Other findings showed a significant treatment effect at 3 years for the medial femorotibial cartilage (P = .010), along with a dose response (P < .001) in this region. A similar outcome was reported for the lateral femorotibial cartilage, with sprifermin yielding both a treatment response (P < .001) and a dose response (P < .001).

“We observed marked symptomatic improvement in all treatment groups, including the placebo group,” Hochberg said. “This was the contextual response to intra-articular therapy.”

The frequency and nature of adverse events between years 2 and 3 were the same as those seen between years 0 and 2, according to Hochberg.
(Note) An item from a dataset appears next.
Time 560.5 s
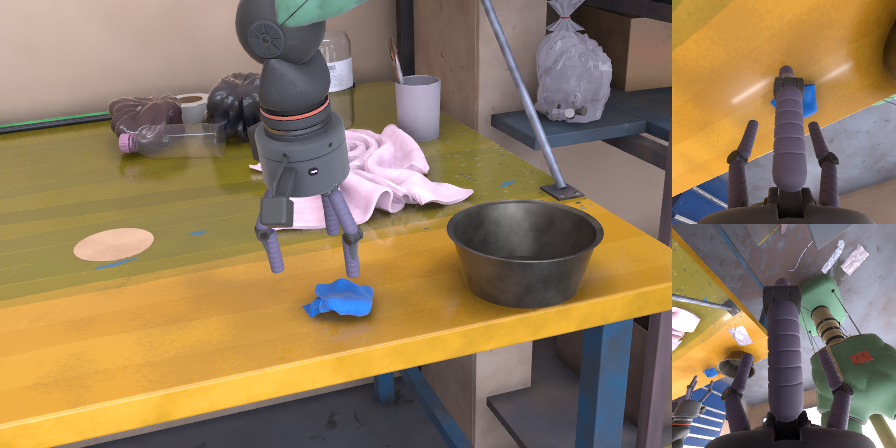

There were no serious events and no treatment-emergent adverse events. More than 80% of patients initially randomized to sprifermin completed 3 years of follow-up, he added.

“Although cartilage thickness declined in all treatment groups between year 2 and year 3, the difference in cartilage thickness observed at year 2 with sprifermin at the highest dose vs. placebo persisted through year 3,” Hochberg said. “Based on the imaging outcomes, sprifermin appears to be effective at modifying changes in articular cartilage in a dose-dependent manner in patients with knee osteoarthritis, with an acceptable safety profile.” – by Rob Volansky

Reference:

Hochberg MC, et al. Abstract #32. Presented at: OARSI 2018 World Congress on Osteoarthritis; April 26-29, 2018; Liverpool, England.

Disclosure: Hochberg reports being a consultant for EMD Serono, the sponsor of the study.